Tuesday, August 26, 2008

Feeling Confined Lately?

Some processes eat away our rights, yet we can't see them in action. We feel the pinch, but accounting for our diminished rights and happiness is elusive to most.

I was reading today about the system of Enclosure, which existed in England and Wales between the 12th to the 19th centuries. Lands, whether in common hands or private lords' hands were held in common for the use of anyone who cared to farm them. During the Tudor period especially, lords discovered they could make more from the lands by grazing sheep there. Arable lands were now pasture lands.



The Inclosure Acts of the 18th and 19th centuries took common lands out of public hands by escheat whether they were solely from common trust or were already privately owned and used by commoners. This system reached its zenith between 1760 and 1832. Middlemarch deals with land enclosures in service of another animal, the "iron pig" of the railroad.



Marxist scholars assert the act of enclosing space extended private yeomanship and created a landless laboring class who were forced to seek work in the new industries. Those were sheparding and shearing, and, from 1780 to the 1820's, factory work.

I see a new form of enclosure happening in industrial nations. It is the kind that sneaks up on us and is so insidious that we may not see it. It is a kind of virtual enclosure for the virtual age.

There is, to start, a physical delimiting of actual space. There are fewer public places where we can speak our minds. The ancient Greeks had the agora. We really have few spaces for citizens where we can speak our minds freely at any time. You need permits for protest marches. There are few Speaker Corners (London's Hyde Park). Colleges, libraries, and meeting halls are about all we have.

If we speak our minds and displease the owners of private property, they claim the power of private property. Owners can "trespass" you (notice how trespass became a verb about 2002). You can be trespassed lately for being rude to the desk staff or for complaining about policies. This is a way of shrinking individual rights and tightening the gag on freedom of speech.
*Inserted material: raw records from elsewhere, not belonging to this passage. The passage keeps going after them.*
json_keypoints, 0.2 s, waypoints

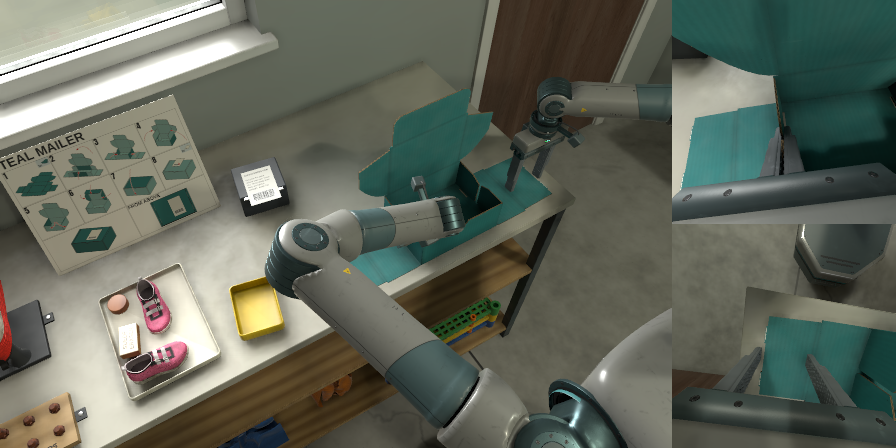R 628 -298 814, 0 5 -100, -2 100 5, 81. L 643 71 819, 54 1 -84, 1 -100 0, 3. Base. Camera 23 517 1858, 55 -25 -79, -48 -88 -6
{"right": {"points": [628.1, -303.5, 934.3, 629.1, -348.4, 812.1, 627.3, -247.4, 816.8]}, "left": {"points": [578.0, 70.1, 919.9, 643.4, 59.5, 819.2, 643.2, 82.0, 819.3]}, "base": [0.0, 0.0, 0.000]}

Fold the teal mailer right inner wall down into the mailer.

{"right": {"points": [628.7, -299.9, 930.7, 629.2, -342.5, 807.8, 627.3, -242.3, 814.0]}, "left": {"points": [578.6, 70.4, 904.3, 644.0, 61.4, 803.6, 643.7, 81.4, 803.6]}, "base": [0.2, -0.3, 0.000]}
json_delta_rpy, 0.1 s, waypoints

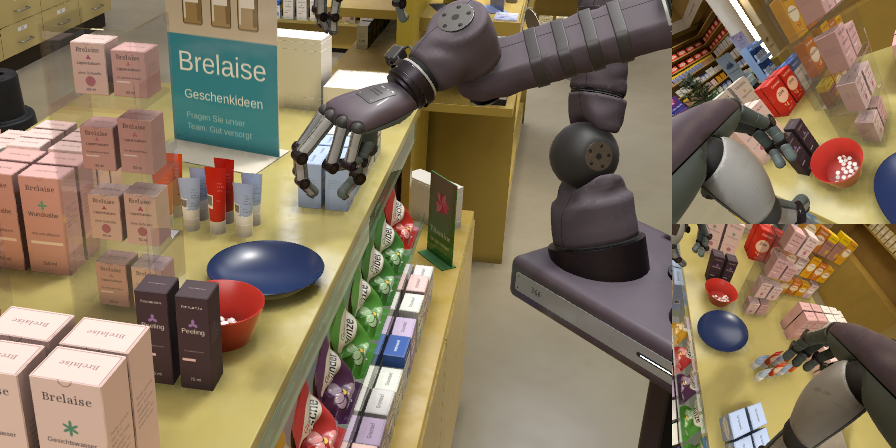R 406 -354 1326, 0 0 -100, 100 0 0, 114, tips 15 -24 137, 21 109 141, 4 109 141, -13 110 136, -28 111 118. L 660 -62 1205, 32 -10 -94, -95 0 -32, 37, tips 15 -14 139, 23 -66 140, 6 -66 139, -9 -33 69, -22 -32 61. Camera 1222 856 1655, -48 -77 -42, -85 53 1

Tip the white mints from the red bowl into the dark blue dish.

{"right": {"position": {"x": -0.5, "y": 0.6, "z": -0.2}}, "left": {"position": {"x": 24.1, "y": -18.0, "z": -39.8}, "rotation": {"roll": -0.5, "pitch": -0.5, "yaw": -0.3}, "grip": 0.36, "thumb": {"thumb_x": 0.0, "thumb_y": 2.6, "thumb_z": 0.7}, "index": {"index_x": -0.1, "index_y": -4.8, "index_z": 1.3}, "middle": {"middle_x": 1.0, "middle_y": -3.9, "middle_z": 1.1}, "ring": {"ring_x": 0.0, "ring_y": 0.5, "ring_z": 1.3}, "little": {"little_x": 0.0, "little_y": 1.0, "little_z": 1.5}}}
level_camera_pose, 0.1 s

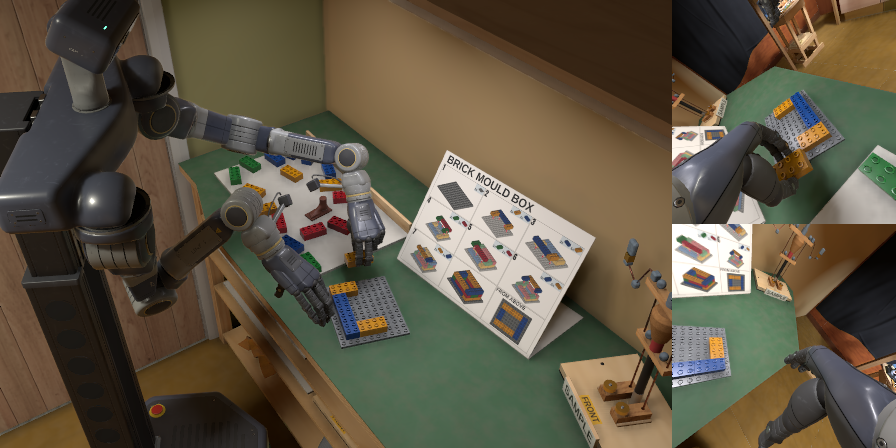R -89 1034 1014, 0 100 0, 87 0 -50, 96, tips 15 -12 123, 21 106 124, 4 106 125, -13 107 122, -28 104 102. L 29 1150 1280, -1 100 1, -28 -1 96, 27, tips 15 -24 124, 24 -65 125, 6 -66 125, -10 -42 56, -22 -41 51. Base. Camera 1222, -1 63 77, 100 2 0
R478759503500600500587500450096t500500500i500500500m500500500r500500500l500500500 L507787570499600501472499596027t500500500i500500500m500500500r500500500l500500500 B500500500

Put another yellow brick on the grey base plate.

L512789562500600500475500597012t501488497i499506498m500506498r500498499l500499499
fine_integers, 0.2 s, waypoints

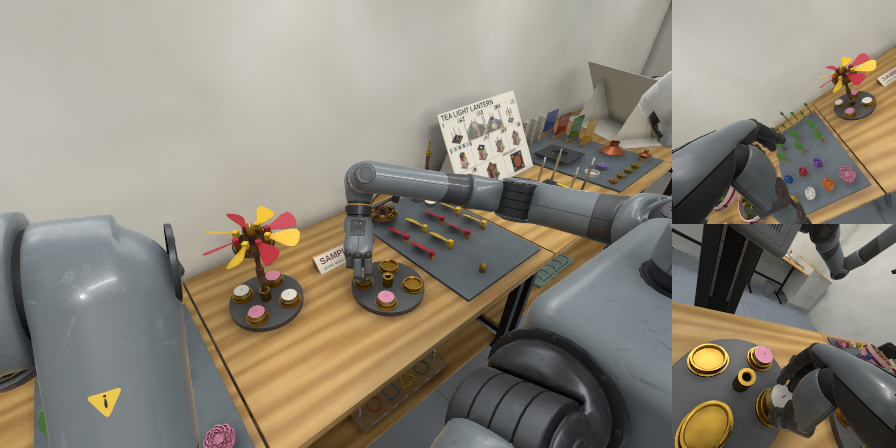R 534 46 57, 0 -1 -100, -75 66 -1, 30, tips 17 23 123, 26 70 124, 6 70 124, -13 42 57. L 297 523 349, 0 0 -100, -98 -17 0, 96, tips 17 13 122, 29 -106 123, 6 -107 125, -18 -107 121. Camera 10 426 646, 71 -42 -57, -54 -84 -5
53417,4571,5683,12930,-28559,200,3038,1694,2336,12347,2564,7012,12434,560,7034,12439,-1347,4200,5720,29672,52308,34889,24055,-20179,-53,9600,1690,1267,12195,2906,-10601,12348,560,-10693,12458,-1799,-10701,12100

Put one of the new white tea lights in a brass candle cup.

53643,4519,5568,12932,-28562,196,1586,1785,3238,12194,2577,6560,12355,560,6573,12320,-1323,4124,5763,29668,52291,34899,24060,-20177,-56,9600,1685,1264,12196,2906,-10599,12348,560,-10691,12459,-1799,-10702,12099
You can even be trespassed for sleeping in the public library. And have you noticed that public libraries are letting the private sector creep in? There are cafes and restaurants in libraries now. The fees on copying have risen. I was also told I would have to buy a copy card for $1, which I could keep. The librarian said, "you get three free copies. Copies are 15 cents." That begs the question: what happens to the other 55 cents? The manager told me it goes for upkeep. Shouldn't we just pay for the copies? This is a public institution bilking the public for revenue just as a private company would.

A man I know suggested the city of Boston keep out the "troublemakers" by closing off the pedestrian thoroughfare section of Washington Street and covering it with a glazed arcade, such as the Galeria Emmanuelle in Milan. Maybe we should turn Boston Common into a private park, Sir, and have Verizon sponsor it.

Have you noticed that stadiums are now sponsored by companies? There's the Verizon Wireless Arena, the Tweeter Center, Gilette Stadium. This nomenclature tells the public that companies own more and more of our world.

All those security cameras create another enclosure of space and restriction of our freedoms. Surveillance keeps us in line. We don't have the same sense of freedom of expression or mobility.


Most of us have to work harder and longer to keep up with bills. We are getting shut out of our money, property, and leisure time while the billionaires and hudreds-millionaires, the new lords, are expanding their "estates."

It is not all virtual reductions. Lords are now finding ways to reduce the property and spaces of the common people. Fannie Mae and Freddie Mac are the lords of real estate. Instead of common land enclosure, we have mortgage forclosure.

What scares me even more than those developments is the true virtuality of land-grabbing. Information, which should be free and accessible to all is now restricted in ways. For about four years after the terror of 9/11 American news networks broadcast very few stories criticizing the Bush Administration, especially over the Iraq War.

Consider that the Web was, before 2000, the equivalent of the card catalog at the library, wherein most of it was text and images related to subjects. Starting in 2000 the advertisers caught on and, since then, it is a forum for ads. No matter what subject you tap in, you are bound to get an ad that may have nothing to do with the subject. In this way the Net is eroding free thought (as long as we comply). We have to use it as the expansive tool it is.

Let's be wary of how space, whether real or virtual, is shrinking at the hands of the lords of industry. We have more to lose than vegetables.